EDITS: data and model based on suggestions
you can download the example data file from the following link:
https://sites.google.com/site/johndatastuff/mydata1.csv
data$var1 <- as.factor(data$var1)
data$var2 <- as.factor(data$var2)
data$year <- as.factor(data$year)
data$loc <- as.factor(data$loc)
data$rep <- as.factor(data$rep)
following suggestions from the comments below:
fm1 <- lme(yld ~ var1*var2, data = data, random = ~ loc + year / loc + rep * year / loc)
Error in getGroups.data.frame(dataMix, groups) :
Invalid formula for groups
EXPECTED BASED ON SAS OUTPUT
Type 3 tests of fixed effects
var1*var2 14 238 F value 16.12 Pr >F = < 0.0001
Covariance parameters:
loc = 0, year(loc) = 922161, year*rep(loc) = 2077492, residual = 1109238
I tried the following model, I still getting some errors:
Edits: Just for information I tried the following model
require(lme4)
fm1 <- lmer(yld ~ var1*var2 + (1|loc) + (1|year / loc) + (1|rep : (year / loc)),
data = data)
Error in rep:`:` : NA/NaN argument
In addition: Warning message:
In rep:`:` : numerical expression has 270 elements: only the first used
Thanks for the more detailed information.

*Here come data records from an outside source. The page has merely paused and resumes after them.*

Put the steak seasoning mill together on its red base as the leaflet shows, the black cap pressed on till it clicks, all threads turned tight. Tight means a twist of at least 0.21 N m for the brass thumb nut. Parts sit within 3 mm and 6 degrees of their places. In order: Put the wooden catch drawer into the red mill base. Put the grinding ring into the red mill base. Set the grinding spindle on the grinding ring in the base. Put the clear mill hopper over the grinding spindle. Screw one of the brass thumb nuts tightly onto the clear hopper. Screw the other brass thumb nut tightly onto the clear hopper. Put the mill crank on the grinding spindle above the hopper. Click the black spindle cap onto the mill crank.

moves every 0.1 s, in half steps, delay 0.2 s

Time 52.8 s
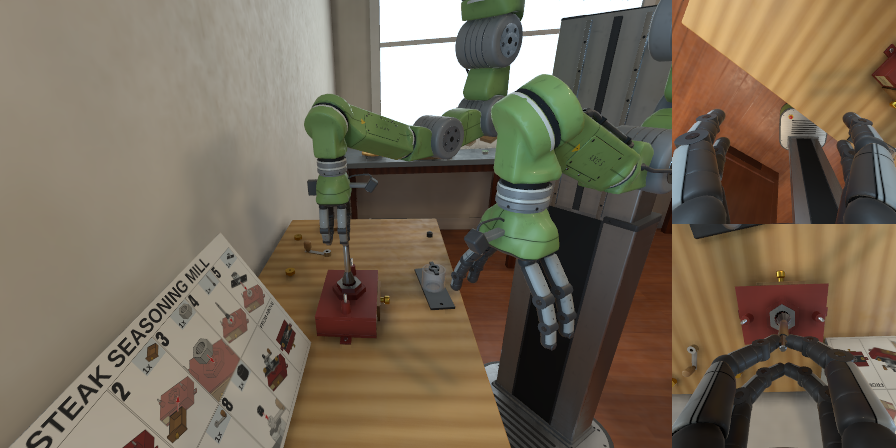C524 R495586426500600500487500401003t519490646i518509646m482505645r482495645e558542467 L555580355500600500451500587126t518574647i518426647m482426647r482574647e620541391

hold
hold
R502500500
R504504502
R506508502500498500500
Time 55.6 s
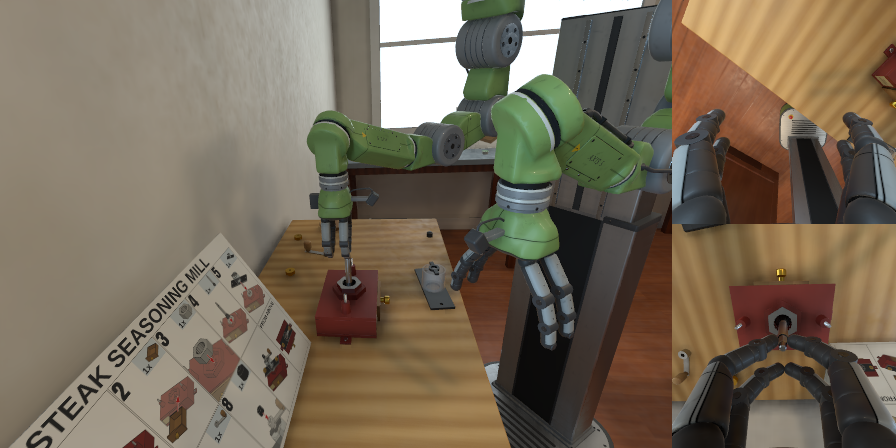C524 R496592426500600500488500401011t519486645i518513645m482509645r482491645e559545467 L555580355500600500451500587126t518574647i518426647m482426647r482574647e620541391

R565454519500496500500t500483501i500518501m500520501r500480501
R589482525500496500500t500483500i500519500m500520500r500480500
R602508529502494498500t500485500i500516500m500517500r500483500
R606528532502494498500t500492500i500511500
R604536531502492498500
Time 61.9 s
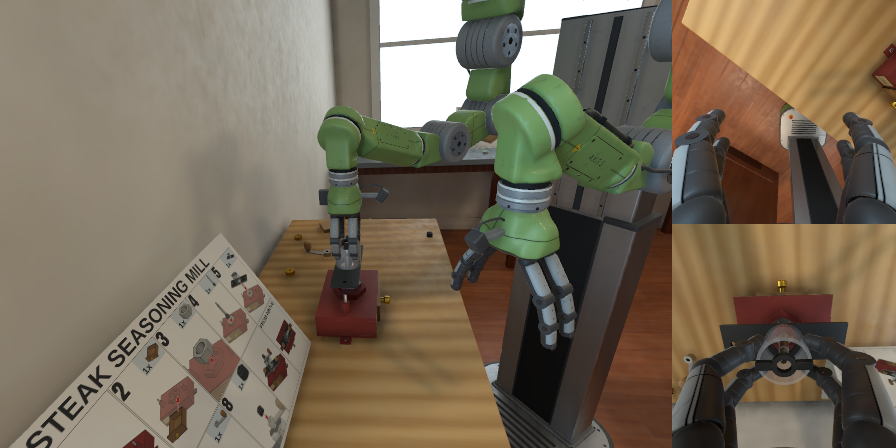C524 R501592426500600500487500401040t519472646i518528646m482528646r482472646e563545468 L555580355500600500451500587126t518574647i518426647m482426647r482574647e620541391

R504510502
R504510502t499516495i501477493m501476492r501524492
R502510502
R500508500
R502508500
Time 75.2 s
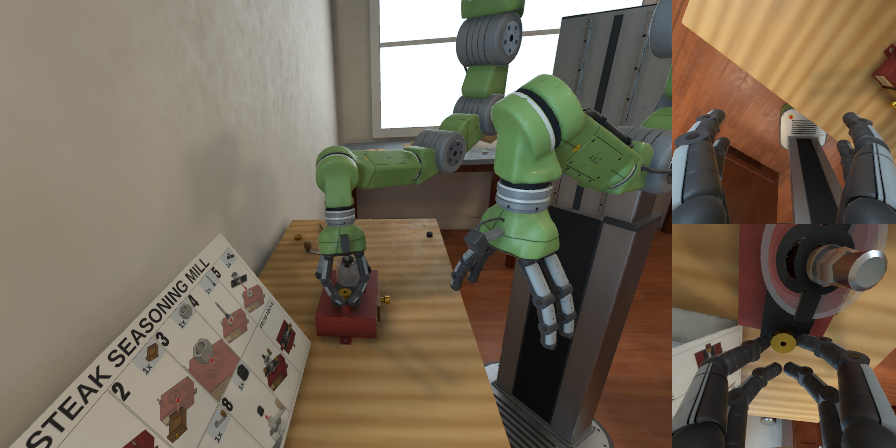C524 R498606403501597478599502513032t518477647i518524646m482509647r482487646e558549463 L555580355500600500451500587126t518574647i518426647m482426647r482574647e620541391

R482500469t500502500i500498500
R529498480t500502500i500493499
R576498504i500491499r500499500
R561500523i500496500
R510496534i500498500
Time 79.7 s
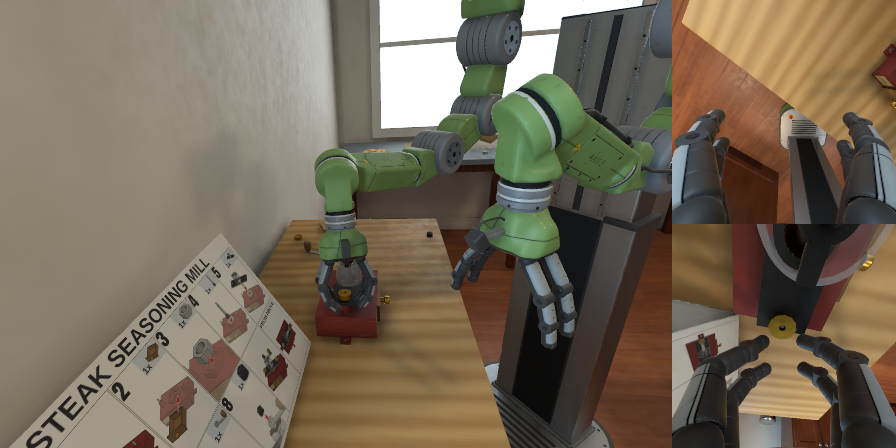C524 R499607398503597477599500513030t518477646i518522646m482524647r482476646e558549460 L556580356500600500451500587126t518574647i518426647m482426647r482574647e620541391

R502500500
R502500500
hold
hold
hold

I stored the data in d to avoid confusion with the data function and parameter; the commands works either way but this avoiding data is generally considered good practice.

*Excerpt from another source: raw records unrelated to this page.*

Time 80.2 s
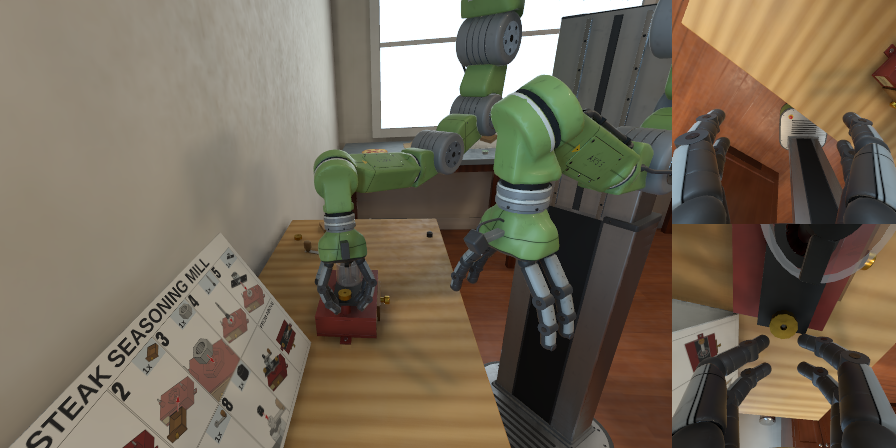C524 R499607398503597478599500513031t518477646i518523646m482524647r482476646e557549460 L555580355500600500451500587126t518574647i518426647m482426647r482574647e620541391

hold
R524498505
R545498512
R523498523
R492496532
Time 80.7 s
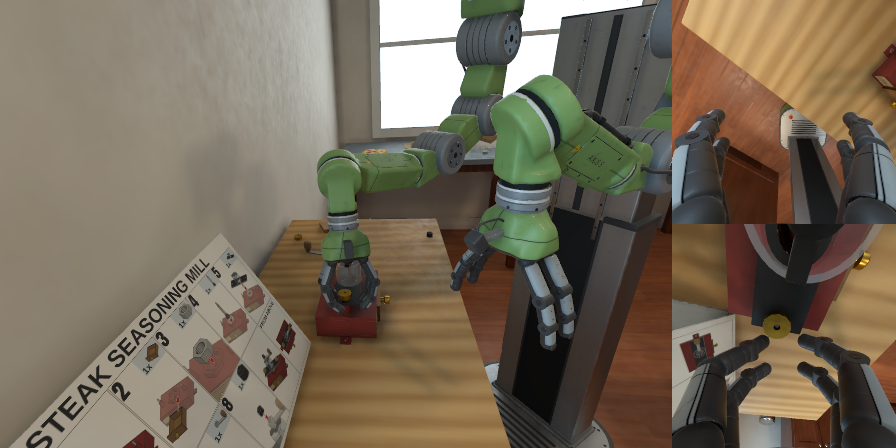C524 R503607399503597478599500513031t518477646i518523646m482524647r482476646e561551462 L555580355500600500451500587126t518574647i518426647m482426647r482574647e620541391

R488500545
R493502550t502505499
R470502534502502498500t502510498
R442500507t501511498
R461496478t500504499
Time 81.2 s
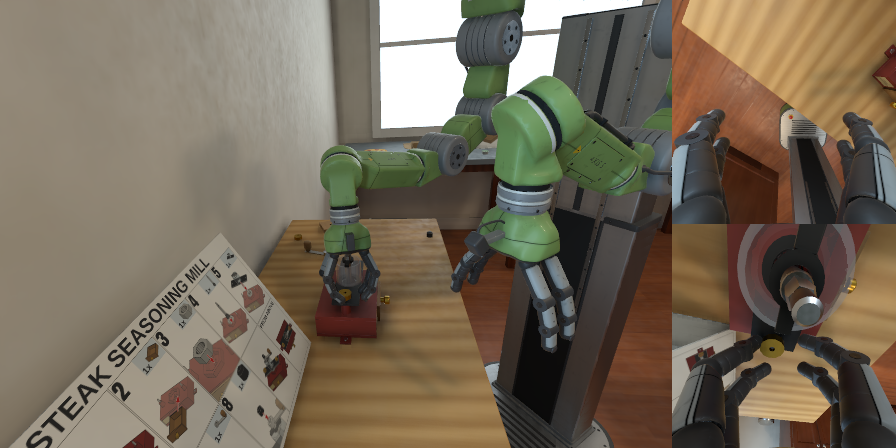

Note that the interaction is hard to fit because of the lack of balance between var and var2; for reference here's the crosstabs:
> xtabs(~var1 + var2, data=d)
var2
var1 1 2 3 4 5
1 18 18 18 18 18
2 0 18 18 18 18
3 0 0 18 18 18
4 0 0 0 18 18
5 0 0 0 0 18
Normally to just fit the interaction (and no main effects) you'd use : instead of *, but here it works best to make a single factor, like this:
d$var12 <- factor(paste(d$var1, d$var2, sep=""))
Then with nlme, try
fm1 <- lme(yld ~ var12, random = ~ 1 | loc/year/rep, data = d)
anova(fm1)
and with lme4, try
fm1 <- lmer(yld ~ var12 + (1 | loc/year/rep), data=d)
anova(fm1)
Also note that because nlme and lme4 have overlap in their function names you need to only load one at time into your R session; to switch you need to close R and restart. (Other ways exist but that's the simplest to explain.)